Promptly after filing its definitive 2016 Proxy Statement with the SEC, SilverArrow Advisors intends to mail the definitive 2016 Proxy Statement and a proxy card pursuant to applicable SEC rules. SHAREHOLDERS ARE URGED TO READ THE 2016 PROXY STATEMENT (INCLUDING ANY AMENDMENTS OR SUPPLEMENTS THERETO) AND ANY OTHER RELEVANT DOCUMENTS THAT THE COMPANY WILL FILE WITH THE SEC WHEN THEY BECOME AVAILABLE BECAUSE THEY WILL CONTAIN IMPORTANT INFORMATION. Shareholders may obtain, free of charge, copies of the definitive 2016 Proxy Statement and any other documents filed by SilverArrow Advisors with respect to the Company with the SEC in connection with the Annual Meeting at the SEC's website (http://www.sec.gov) or by writing to SilverArrow Capital Advisors LLP, 3 More London Riverside, 1st Floor, London SE1 2RE, United Kingdom.

About SilverArrow Capital Advisors LLP

SilverArrow Capital Advisors LLP is an entity of SilverArrow Capital Group. SilverArrow Capital Group is a group of investment advice and private investment firms focusing on advisory and consultancy services in industrial growth sector investments, real estate and infrastructure projects.

SilverArrow Capital Group brings value to its private investors and partners by executing a proven activist investment strategies in industrial growth companies.
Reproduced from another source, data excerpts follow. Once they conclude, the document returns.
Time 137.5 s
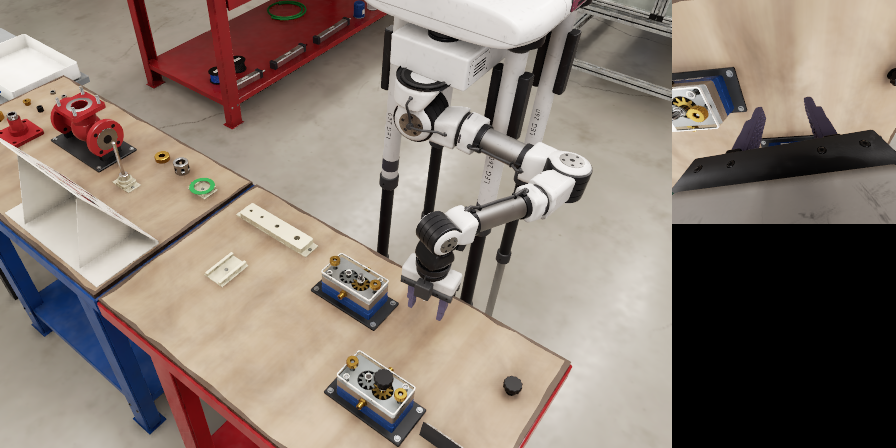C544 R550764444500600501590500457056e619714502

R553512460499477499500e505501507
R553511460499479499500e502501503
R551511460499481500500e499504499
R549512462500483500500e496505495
SilverArrow Capital Group provides investors selected exposure to real estate through a focused range of investments tailored to their requirements. For further information please visit www.silverarrowcapital.com.

SilverArrow Capital Advisors LLP, a limited liability partnership registered in England & Wales under registration number OC379903 with its registered office at 3 More London Riverside London SE1 2RE. A list of SilverArrow Capital Advisors LLP's members is available on request.

[1] Based on 28,181,803 shares of Common Stock outstanding as of August 7, 2015, as reported in the Company's Form 10-Q filed with SEC on August 10, 2015.

[2] Tenure at the 2016 Annual Meeting of Stockholders

[3] Calculation is based on last three months average of USD 25.43 as of September 30, 2015, which results in an estimated share price of $56 (SilverArrow business plan 2019).